Below we outline some of the advantages of this solution:

  • Each token is unique (previously mentioned non-fungibility)
  • Each token can be transferred or sold
  • Owners can authorize other smart contracts to manage tokens

In addition, each of them is crucial to ensuring that NFT markets, such as OpenSea and LooksRare, can operate as intended. It should be pointed out that smart contracts are simply applications that live within blockchain technology. Seems complicated? It can be described in an even simpler way: ERC721 is a standardized way of creating unique blockchain tokens, which can be traded at markets.

​What is ERC721A?

Software developers in crypto typically use existing code libraries to simplify the development process of a project. When you write a code that's in the blockchain, there's even more pressure to use a battle-proven, existing code wherever possible, because blockchain technology prevents any code editing! In the NFT sector, a single open source code was widely accepted in order to enable the use of ERC721. Then there was the “Azuki” project, which quickly gained recognition in the NFT sector. In addition to the NFT issue itself, the project has created a new implementation of ERC721A.
The implementation of ERC721A is not meant to change the token standard. Its main purpose is to fit the token perfectly, but this task requires a number of other standards to be met, as opposed to ERC721 which has been used to date.
This has led to the reduction of the amount of gas needed to mint new NFT (especially those that are minted in batches).
The gas costs incurred in transferring NFT based on ERC721A to other persons at the original owner's prices are slightly higher. Overall, the gas savings that ERC721A can provide compared to ERC721 are excellent, but this solution cannot be implemented everywhere. For example, entities that do not mint NFT in bulk will still spend a significant amount of gas if we consider the transfer costs.

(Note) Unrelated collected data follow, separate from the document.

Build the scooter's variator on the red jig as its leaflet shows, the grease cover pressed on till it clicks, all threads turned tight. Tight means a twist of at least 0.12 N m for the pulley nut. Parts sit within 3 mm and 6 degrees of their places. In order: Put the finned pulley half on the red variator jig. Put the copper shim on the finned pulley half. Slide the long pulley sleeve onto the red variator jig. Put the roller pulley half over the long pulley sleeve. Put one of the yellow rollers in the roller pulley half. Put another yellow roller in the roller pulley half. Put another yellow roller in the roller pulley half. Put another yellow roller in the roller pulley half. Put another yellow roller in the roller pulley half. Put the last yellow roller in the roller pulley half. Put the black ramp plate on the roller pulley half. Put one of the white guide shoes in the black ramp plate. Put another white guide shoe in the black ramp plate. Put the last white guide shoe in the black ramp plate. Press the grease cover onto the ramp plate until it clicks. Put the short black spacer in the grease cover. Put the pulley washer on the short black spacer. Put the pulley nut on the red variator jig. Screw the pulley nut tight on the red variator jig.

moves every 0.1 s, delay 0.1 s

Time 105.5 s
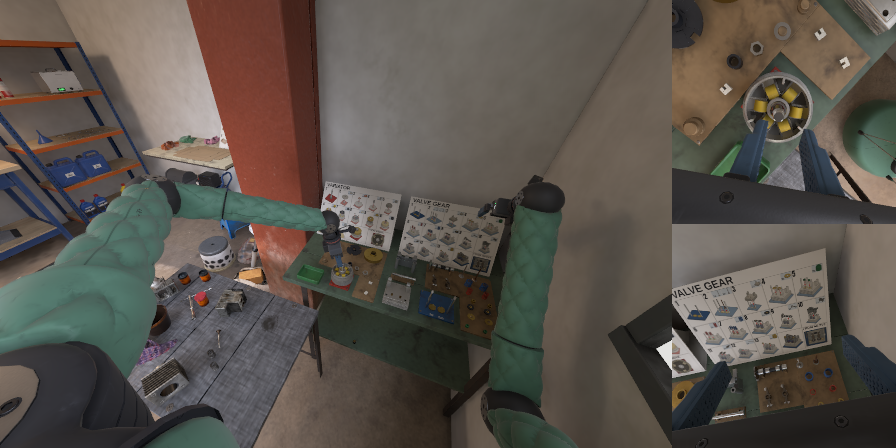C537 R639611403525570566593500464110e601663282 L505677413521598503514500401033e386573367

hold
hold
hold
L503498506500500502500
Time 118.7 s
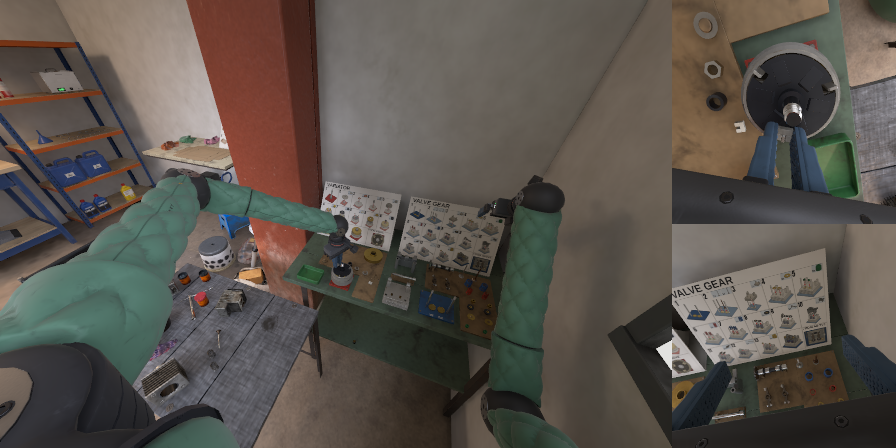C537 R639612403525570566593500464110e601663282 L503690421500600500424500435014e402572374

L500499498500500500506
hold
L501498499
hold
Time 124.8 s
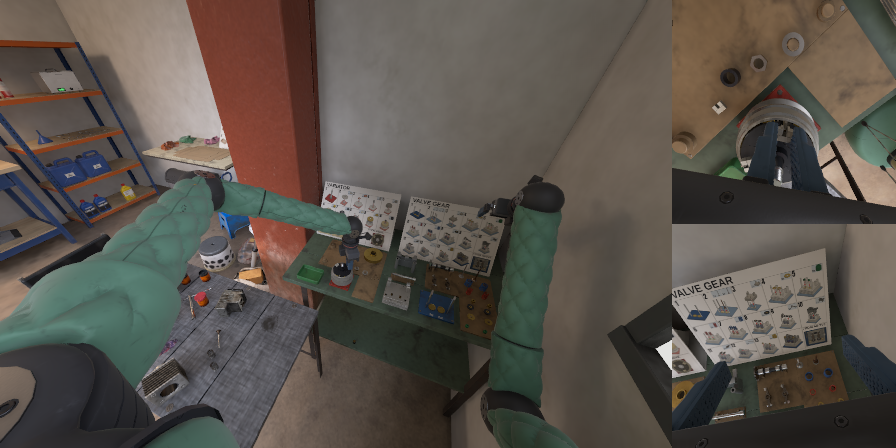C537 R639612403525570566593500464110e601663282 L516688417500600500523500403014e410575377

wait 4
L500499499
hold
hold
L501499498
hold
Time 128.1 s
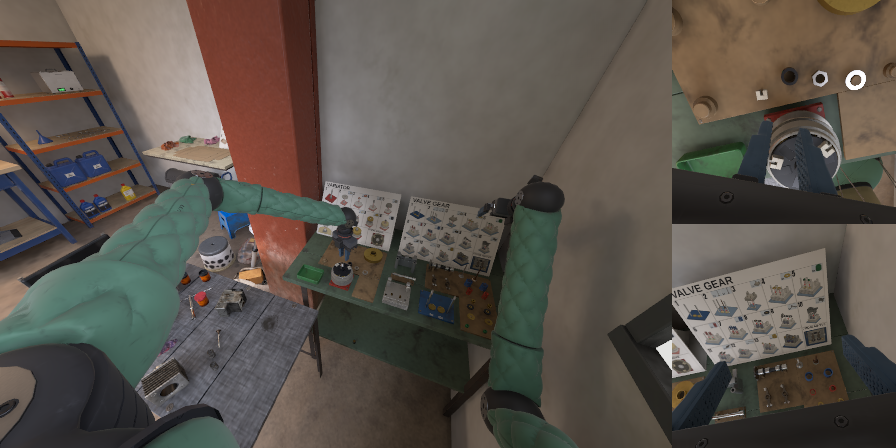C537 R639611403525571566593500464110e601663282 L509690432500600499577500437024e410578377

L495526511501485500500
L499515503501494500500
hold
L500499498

Let us remember that NFT provides many limitless possibilities not only for art, music, or sports. It is important to know and understand ERC721 and ERC721A, as this allows us to understand what NFT really is from its very basics. This makes us more aware of the direction in which this sector is developing. It is worth noting that while both implementations are important, they are neither the first nor last elements of NFT. They are the benchmark to follow.

How does ERC721A work?

ERC721A adopts specific conditions which then affect the smart contract project. This impact makes the following things happen:

  • Token IDs should always grow steadily – starting from zero. Currently, many NFT projects fulfill this condition.
  • The reduction of the gas costs related to minting NFT is the most important part of NFT production.

With these assumptions, ERC721A makes the following optimization of contracts:

  • Reduces the unused space, which is used to store metadata from tokens.
  • Limits ownership to one coin from the entire NFT batch.

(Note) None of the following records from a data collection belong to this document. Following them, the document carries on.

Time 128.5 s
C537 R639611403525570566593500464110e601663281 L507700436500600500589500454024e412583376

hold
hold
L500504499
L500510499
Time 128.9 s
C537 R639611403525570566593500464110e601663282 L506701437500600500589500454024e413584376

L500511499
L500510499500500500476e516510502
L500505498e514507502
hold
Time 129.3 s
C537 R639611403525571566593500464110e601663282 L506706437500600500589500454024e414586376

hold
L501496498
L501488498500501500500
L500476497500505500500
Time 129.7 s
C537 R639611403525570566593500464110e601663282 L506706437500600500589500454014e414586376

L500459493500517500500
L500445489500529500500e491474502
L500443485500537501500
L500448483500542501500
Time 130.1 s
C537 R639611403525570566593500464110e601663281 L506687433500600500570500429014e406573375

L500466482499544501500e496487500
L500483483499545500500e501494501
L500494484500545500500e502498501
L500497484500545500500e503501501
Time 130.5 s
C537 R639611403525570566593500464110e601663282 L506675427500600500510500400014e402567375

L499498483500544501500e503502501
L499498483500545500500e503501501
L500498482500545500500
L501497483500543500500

Why is ERC721A so important?

Because it allows us to understand how high the gas charges really are, and what they result from! Reducing your work to sending transactions saves energy. At this point, we should emphasize that blockchain generates 2 types of transactions – reads and writes.

  • Write – occurs when we are doing something in a blockchain and its condition changes (for example, we sell NFT).
  • Read – it can be said that this is a review of the transaction file.

Users who use blockchain technology incur higher write costs than read costs. Therefore, if we reduce the pool of write information or transaction transfer requirements, we will reduce the cost of minting NFT.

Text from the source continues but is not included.